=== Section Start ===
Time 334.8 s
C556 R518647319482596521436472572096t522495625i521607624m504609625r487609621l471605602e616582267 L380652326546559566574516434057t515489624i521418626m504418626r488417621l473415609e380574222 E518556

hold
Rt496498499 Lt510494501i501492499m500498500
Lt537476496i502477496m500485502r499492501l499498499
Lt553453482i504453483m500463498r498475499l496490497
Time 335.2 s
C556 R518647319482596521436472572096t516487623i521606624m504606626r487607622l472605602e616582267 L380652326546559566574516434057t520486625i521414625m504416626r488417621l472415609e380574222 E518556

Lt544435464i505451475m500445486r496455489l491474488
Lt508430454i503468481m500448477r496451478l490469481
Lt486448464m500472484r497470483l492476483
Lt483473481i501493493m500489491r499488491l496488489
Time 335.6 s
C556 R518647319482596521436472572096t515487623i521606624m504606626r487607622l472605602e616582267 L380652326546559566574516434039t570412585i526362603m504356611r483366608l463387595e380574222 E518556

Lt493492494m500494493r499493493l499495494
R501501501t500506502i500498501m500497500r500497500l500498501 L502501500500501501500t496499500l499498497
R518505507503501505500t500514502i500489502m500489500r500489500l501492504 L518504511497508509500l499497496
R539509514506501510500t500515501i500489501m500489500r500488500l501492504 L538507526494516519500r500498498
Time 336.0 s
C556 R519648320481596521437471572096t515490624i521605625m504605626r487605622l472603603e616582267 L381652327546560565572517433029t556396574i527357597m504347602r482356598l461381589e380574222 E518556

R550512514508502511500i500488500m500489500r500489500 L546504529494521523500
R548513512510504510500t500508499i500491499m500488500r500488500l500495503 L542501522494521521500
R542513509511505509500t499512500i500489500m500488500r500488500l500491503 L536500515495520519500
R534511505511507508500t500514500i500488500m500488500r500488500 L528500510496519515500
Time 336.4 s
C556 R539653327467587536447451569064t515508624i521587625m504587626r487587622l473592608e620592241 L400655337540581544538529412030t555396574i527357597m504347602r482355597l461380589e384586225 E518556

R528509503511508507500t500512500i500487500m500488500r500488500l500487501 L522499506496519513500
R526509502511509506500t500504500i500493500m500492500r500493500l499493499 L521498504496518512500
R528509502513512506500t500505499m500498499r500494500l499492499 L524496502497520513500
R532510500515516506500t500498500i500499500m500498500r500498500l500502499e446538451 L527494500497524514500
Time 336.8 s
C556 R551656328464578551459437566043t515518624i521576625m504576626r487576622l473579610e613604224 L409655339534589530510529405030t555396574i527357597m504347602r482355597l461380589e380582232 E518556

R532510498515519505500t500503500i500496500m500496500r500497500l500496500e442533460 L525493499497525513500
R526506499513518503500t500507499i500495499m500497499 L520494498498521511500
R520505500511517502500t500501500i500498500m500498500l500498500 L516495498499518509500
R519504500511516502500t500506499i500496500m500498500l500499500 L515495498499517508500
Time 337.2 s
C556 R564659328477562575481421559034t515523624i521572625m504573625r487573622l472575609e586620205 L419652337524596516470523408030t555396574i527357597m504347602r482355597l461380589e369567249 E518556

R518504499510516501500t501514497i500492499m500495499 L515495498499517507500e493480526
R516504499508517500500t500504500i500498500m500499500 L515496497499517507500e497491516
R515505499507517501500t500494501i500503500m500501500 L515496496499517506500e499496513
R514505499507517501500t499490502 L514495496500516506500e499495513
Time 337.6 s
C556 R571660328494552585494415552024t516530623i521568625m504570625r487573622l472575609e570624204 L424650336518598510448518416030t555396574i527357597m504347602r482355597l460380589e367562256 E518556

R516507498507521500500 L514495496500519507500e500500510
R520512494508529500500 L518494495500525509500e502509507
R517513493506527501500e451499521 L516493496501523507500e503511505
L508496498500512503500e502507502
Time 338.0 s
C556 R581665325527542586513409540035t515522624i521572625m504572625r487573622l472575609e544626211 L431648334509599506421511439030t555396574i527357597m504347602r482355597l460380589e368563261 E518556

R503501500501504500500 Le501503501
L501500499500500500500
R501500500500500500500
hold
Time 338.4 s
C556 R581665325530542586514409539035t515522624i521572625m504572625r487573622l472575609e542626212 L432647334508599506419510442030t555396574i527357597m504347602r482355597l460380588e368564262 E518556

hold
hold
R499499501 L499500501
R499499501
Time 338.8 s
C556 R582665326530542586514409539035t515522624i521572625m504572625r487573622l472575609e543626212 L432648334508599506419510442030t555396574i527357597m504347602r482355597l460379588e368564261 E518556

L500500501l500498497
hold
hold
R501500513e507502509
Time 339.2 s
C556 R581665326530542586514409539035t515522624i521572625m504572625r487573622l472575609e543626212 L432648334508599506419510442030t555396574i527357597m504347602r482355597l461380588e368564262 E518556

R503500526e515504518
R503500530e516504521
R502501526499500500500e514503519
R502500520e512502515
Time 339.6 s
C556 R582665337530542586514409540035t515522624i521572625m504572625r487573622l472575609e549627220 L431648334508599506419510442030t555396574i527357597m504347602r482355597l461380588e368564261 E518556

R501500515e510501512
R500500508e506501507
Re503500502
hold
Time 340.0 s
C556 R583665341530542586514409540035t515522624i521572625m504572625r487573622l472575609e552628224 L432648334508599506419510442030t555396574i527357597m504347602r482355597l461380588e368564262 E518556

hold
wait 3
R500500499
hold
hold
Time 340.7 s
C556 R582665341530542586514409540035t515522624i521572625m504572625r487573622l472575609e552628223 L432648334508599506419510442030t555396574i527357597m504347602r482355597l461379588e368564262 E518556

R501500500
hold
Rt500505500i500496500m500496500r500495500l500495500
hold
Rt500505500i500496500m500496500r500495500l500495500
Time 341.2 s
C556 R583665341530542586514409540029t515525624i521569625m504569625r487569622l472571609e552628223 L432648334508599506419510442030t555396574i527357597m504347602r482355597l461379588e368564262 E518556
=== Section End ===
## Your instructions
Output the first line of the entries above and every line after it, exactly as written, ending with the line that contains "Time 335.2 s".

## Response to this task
Time 334.8 s
C556 R518647319482596521436472572096t522495625i521607624m504609625r487609621l471605602e616582267 L380652326546559566574516434057t515489624i521418626m504418626r488417621l473415609e380574222 E518556

hold
Rt496498499 Lt510494501i501492499m500498500
Lt537476496i502477496m500485502r499492501l499498499
Lt553453482i504453483m500463498r498475499l496490497
Time 335.2 s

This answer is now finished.